Twitterでデザイナーの前田高志さんが紹介されていた本『考具』が気になったので読んでみました。



読み始めてまず最初にハッとしたのがこの言葉。

“デザインはわがまま→思いやり”

(出典:加藤昌治:考具 (2003) p.22)


これはグッドデザイン賞の審査委員長でもあるインダストリアルデザイナーの川崎和男さんの言葉。この順番がとても大事で、まずデザイナーである自分自身の思いが先、それからその思いを社会に適合させていくことが大切だと書かれていました。

長いことデザイナーをしていて、最初から相手の要望に合わせることを優先してしまう癖が全身にビッチリとこびりついている自覚大アリで…。クライアントは喜んでくれていたので嬉しいは嬉しかったけれど、何となくモヤモヤがあった時はこの考えが抜け落ちてたからだったのかなと思いました。

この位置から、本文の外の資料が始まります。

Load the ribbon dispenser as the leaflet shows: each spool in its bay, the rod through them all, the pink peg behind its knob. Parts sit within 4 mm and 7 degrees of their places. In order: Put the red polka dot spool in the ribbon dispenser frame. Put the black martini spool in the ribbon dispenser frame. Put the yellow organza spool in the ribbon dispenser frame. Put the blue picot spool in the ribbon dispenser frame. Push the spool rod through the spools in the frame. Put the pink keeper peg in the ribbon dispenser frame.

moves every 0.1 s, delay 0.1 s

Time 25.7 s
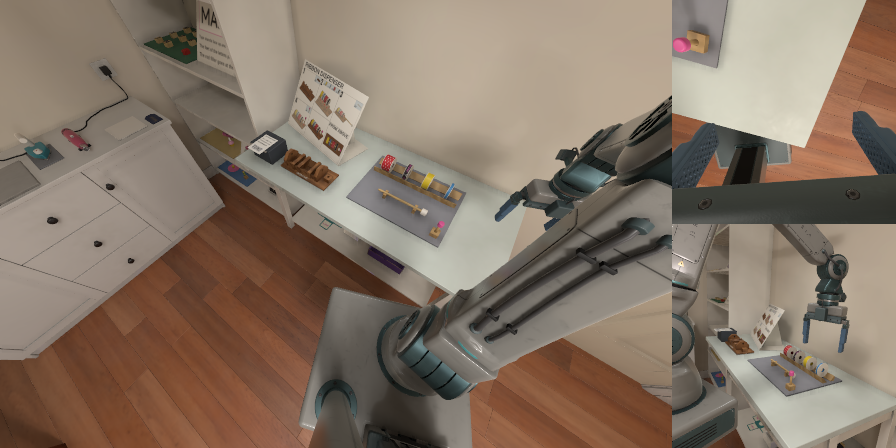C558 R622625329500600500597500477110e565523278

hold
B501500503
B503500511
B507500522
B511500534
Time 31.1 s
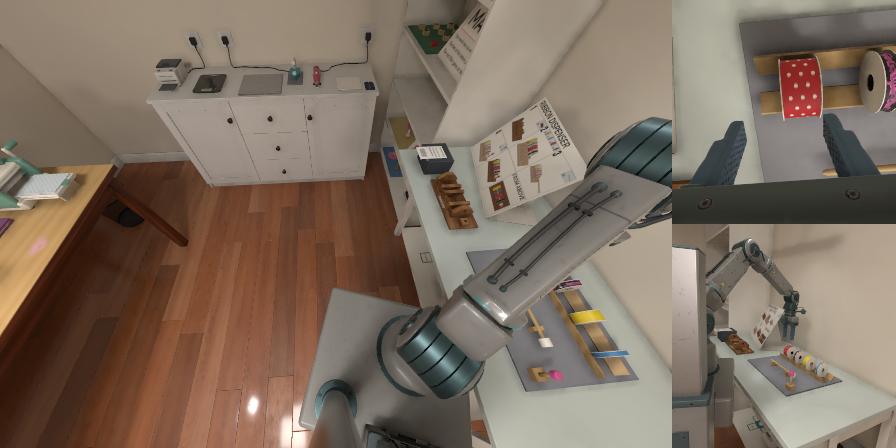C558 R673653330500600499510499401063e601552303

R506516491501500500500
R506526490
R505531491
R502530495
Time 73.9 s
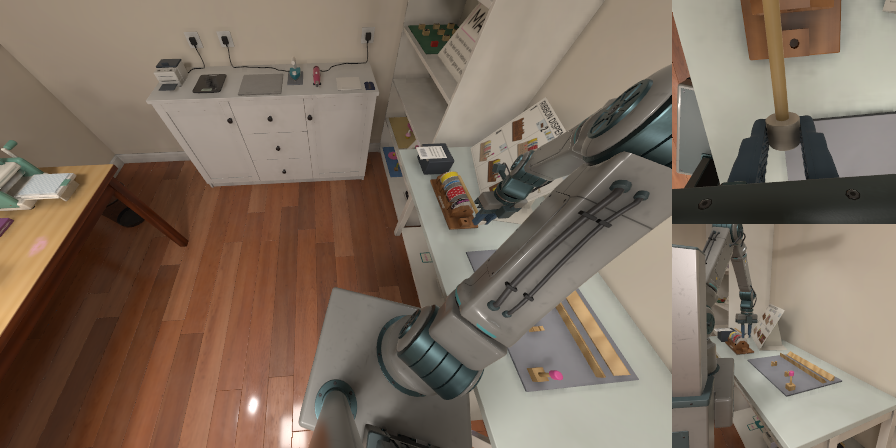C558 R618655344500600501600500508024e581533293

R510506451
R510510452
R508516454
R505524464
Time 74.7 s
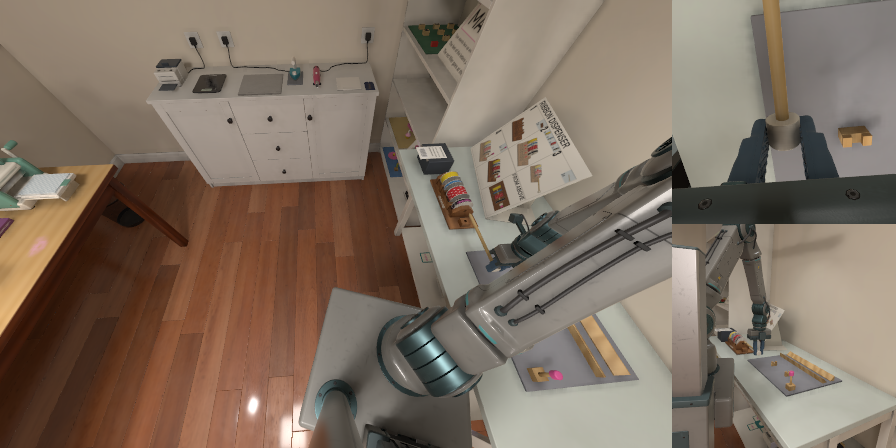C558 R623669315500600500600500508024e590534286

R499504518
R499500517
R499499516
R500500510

正解を探している時ほど人はどんどんクリエイティブじゃなくなってくるので、目の前の課題を自分事化し『自分はこうしたい!』の気持ちを原動力にして、自分も楽しみながら企画を進められるようにしていきたい…ずいぶん時間はかかったけれど、この本で言葉にしてもらい、そのことを自覚することが出来てとても良かったです。

この川崎さんの言葉が全てのアイデア・企画の出発点。ここから著者の加藤昌治さんが実践されているさまざまな『考具』が紹介されてましたが、どれもすぐにでも実践できるものばかり。
『すり替え』『言い訳』『ほんの少しの強制力』アイデアを思いつくまでの敷居の高さをこれらのパワーを上手く使って低くすることが大事とも記されていてなるほどなと。特に『ほんの少しの強制力』で情報を絞ることで、自分が気になっている情報が向こうからこっちに飛び込んでくる感覚ってそういえばあったあった。

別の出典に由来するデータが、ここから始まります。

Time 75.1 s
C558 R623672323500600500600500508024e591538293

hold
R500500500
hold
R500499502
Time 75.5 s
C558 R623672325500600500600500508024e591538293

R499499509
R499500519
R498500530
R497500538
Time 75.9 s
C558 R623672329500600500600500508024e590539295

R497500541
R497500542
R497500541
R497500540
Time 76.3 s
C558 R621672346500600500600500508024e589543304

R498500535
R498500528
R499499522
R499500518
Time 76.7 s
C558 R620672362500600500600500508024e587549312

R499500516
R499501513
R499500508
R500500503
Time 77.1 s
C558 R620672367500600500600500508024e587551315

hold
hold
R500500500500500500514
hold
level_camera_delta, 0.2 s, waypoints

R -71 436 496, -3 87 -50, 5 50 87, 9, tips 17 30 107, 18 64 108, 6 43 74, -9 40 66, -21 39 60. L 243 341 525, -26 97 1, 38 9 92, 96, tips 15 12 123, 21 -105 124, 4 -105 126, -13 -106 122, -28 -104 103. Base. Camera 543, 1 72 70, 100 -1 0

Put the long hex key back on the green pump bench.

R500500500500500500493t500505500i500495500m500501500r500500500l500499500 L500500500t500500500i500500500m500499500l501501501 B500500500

まず私は『アイデアマラソン』を毎日寝る前にノートに書き出し始めてみました。何日か書いた分を見返すと本気でくだらないことばかりしか書いて無いですが(笑)、考えている時間は普段ボーッと過ごしている時よりも何かをキャッチしやすくなっている感覚があってとても楽しい。あともう1つ気になった考具『マンダラート』も近々やってみよう。

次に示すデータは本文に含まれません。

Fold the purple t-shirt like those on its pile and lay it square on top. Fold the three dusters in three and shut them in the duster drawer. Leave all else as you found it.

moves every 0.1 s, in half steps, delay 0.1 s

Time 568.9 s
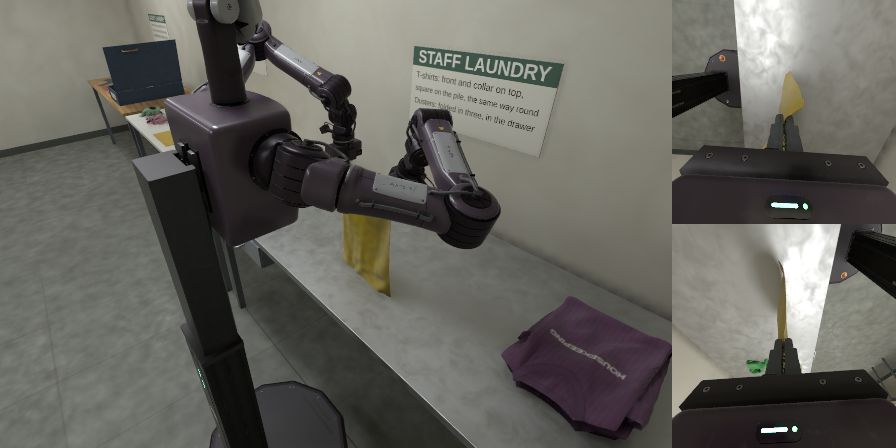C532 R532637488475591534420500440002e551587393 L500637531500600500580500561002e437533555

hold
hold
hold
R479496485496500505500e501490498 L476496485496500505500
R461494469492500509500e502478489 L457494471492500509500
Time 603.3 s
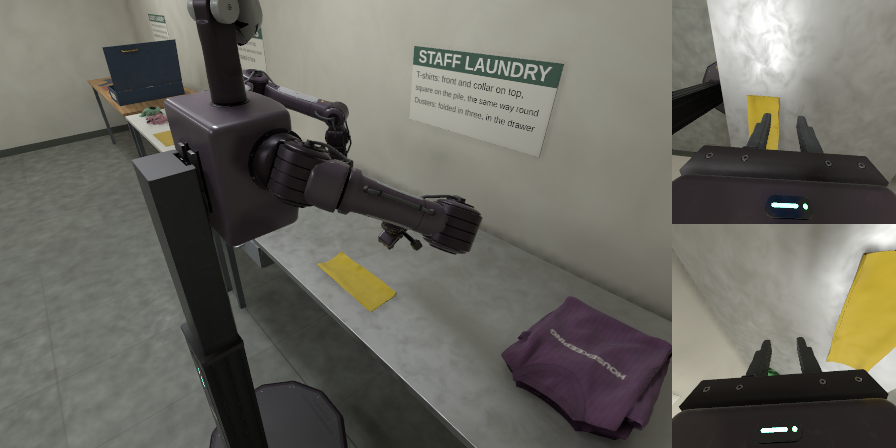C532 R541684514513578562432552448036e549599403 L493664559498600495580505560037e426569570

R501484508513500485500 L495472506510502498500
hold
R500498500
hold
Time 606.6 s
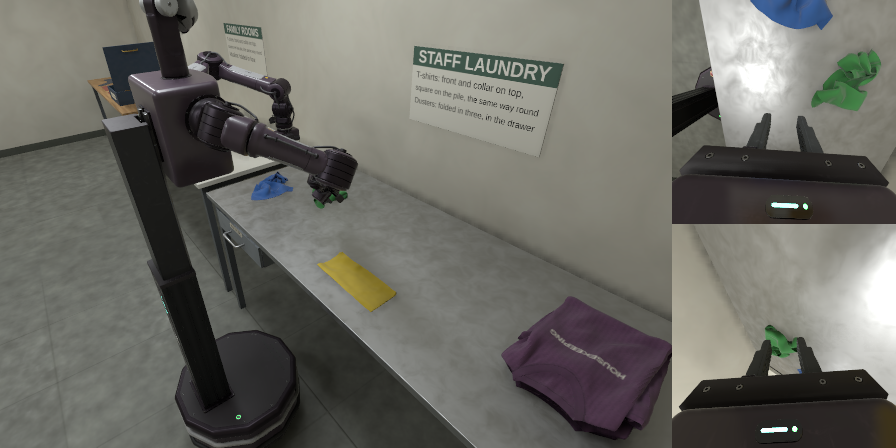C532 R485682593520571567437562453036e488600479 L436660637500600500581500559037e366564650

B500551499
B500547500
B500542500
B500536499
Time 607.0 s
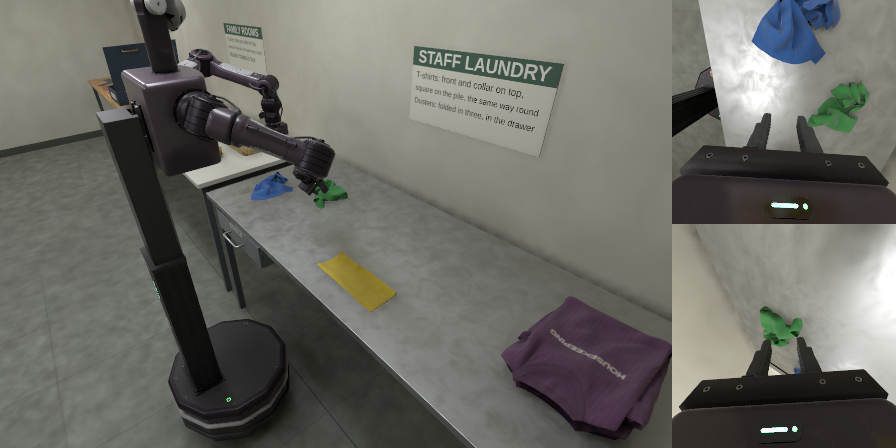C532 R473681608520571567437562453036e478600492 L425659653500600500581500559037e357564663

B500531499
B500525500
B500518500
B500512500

『考具』を読み終わると『日常生活のどこでもアイデアだらけじゃないか!』という感覚になれたような気がします。(当社比) またその感覚を忘れてアイデアに行き詰まり始めた時に手に取れるとこに鎮座してもらって、末長くお世話になろうそうしようと思ってます。

良き1冊と出会えて嬉しかったです。
ご紹介いただきありがとうございました!

考具 著者:加藤昌治

error: Content is protected !!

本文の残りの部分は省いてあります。